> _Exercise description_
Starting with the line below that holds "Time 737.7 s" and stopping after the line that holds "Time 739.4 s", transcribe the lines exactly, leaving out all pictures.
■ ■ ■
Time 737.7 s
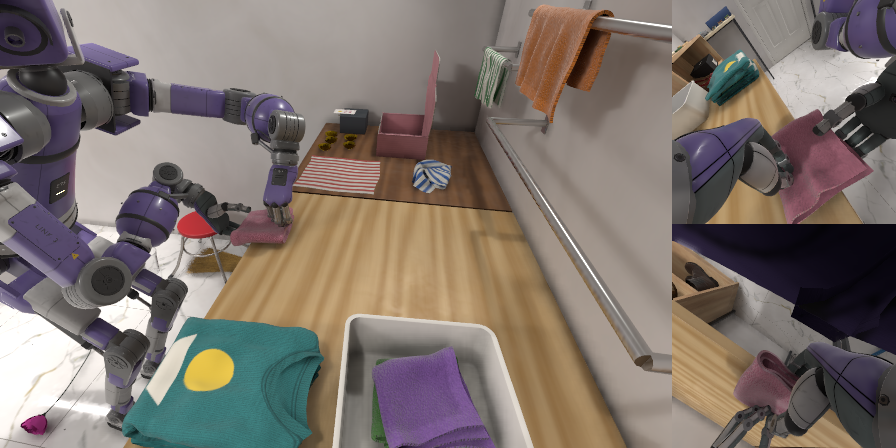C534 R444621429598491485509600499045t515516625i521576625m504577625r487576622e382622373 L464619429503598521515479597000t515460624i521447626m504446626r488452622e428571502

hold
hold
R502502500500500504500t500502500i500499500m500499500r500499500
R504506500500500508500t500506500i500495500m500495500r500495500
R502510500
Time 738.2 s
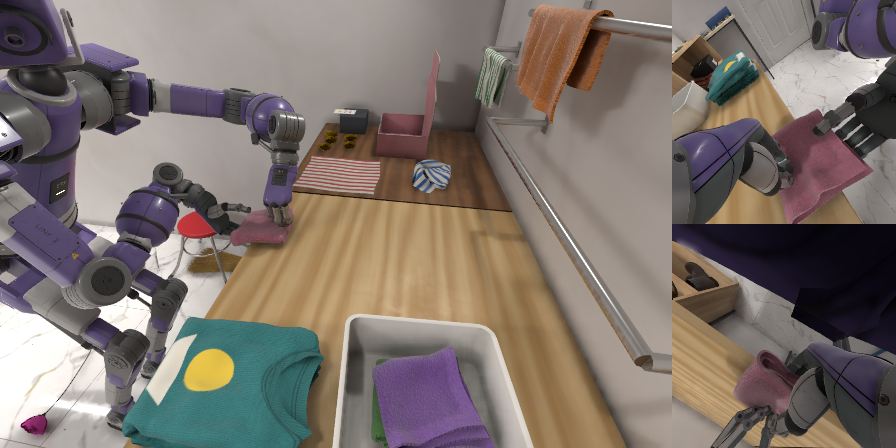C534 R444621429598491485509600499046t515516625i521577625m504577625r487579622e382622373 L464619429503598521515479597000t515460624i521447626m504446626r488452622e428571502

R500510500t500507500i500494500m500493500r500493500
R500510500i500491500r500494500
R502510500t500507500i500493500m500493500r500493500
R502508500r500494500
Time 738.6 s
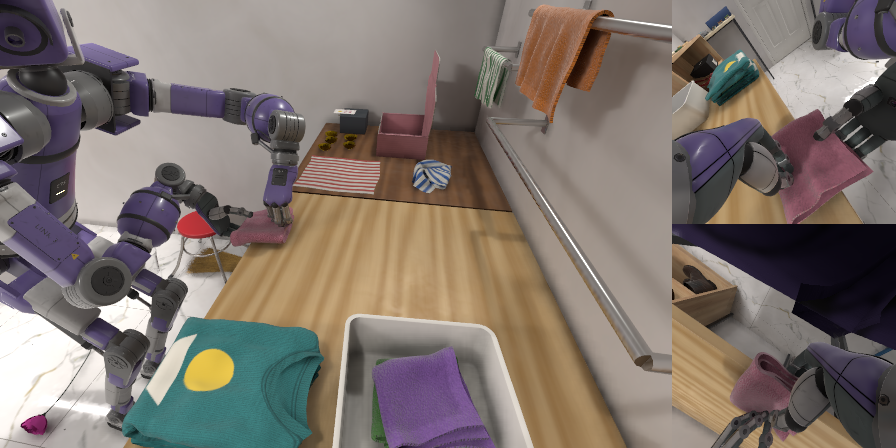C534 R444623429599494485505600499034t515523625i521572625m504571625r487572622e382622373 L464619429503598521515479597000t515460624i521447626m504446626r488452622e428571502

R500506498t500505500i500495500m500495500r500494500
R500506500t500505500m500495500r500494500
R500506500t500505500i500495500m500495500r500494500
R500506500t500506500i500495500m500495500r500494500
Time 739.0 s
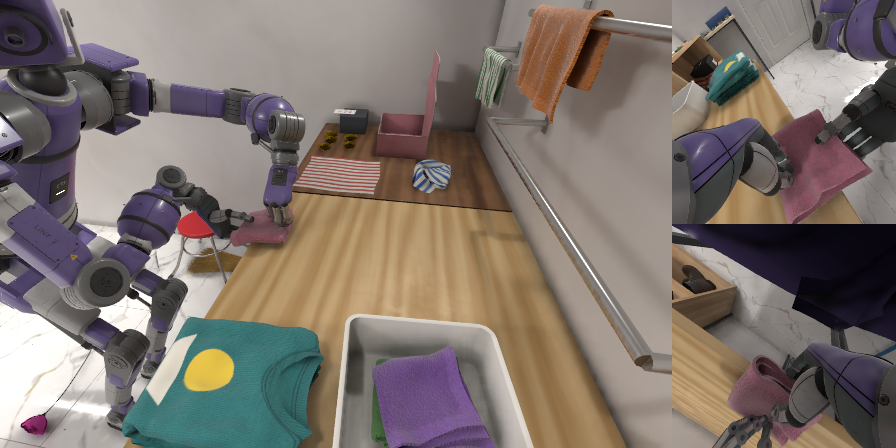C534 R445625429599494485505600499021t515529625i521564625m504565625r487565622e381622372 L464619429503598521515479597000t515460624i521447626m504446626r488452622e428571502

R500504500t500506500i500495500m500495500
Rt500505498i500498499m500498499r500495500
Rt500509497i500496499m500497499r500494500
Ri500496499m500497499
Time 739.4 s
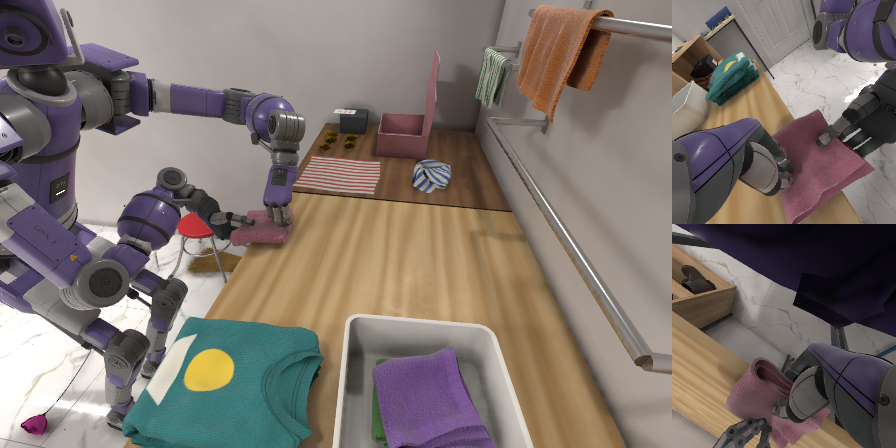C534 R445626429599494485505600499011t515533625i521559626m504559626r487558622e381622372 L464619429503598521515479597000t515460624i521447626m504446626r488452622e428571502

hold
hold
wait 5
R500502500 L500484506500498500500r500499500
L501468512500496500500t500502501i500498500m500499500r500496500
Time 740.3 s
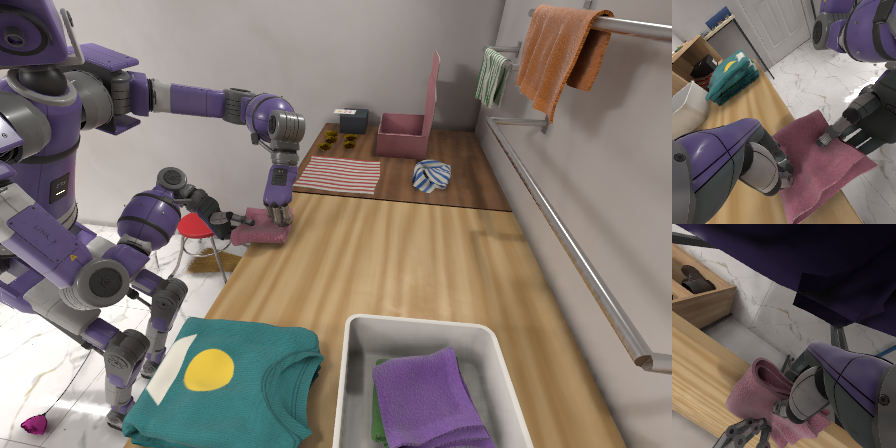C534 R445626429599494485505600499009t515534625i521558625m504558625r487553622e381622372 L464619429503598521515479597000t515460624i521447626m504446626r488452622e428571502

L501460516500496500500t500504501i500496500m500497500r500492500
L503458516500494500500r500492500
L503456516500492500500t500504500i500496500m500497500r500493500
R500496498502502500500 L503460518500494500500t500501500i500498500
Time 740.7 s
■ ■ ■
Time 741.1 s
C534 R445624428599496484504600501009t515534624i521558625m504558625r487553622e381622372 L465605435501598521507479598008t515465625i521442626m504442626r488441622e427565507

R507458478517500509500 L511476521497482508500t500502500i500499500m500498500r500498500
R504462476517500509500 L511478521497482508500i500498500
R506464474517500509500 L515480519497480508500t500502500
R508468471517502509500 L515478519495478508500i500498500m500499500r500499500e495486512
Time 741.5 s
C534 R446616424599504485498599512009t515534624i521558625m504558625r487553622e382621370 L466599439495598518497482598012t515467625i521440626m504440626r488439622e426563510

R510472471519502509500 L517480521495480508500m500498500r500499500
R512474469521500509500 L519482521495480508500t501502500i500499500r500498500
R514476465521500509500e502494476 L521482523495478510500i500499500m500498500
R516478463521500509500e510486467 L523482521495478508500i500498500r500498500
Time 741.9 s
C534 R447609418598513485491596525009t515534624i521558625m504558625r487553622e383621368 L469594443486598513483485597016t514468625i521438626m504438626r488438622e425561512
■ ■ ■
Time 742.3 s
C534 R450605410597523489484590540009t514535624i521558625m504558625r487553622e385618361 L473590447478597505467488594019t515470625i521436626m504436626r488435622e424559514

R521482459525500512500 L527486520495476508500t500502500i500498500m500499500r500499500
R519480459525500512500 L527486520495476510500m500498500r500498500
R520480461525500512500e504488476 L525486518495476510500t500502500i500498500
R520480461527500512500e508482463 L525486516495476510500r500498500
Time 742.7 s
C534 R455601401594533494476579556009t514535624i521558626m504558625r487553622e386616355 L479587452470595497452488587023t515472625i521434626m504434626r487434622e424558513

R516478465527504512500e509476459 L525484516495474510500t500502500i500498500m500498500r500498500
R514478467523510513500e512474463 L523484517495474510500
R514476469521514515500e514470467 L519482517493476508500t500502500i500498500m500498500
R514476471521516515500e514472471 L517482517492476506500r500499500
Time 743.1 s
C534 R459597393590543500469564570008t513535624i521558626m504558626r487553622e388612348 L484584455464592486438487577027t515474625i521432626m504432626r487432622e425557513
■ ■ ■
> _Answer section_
Time 737.7 s
C534 R444621429598491485509600499045t515516625i521576625m504577625r487576622e382622373 L464619429503598521515479597000t515460624i521447626m504446626r488452622e428571502

hold
hold
R502502500500500504500t500502500i500499500m500499500r500499500
R504506500500500508500t500506500i500495500m500495500r500495500
R502510500
Time 738.2 s
C534 R444621429598491485509600499046t515516625i521577625m504577625r487579622e382622373 L464619429503598521515479597000t515460624i521447626m504446626r488452622e428571502

R500510500t500507500i500494500m500493500r500493500
R500510500i500491500r500494500
R502510500t500507500i500493500m500493500r500493500
R502508500r500494500
Time 738.6 s
C534 R444623429599494485505600499034t515523625i521572625m504571625r487572622e382622373 L464619429503598521515479597000t515460624i521447626m504446626r488452622e428571502

R500506498t500505500i500495500m500495500r500494500
R500506500t500505500m500495500r500494500
R500506500t500505500i500495500m500495500r500494500
R500506500t500506500i500495500m500495500r500494500
Time 739.0 s
C534 R445625429599494485505600499021t515529625i521564625m504565625r487565622e381622372 L464619429503598521515479597000t515460624i521447626m504446626r488452622e428571502

R500504500t500506500i500495500m500495500
Rt500505498i500498499m500498499r500495500
Rt500509497i500496499m500497499r500494500
Ri500496499m500497499
Time 739.4 s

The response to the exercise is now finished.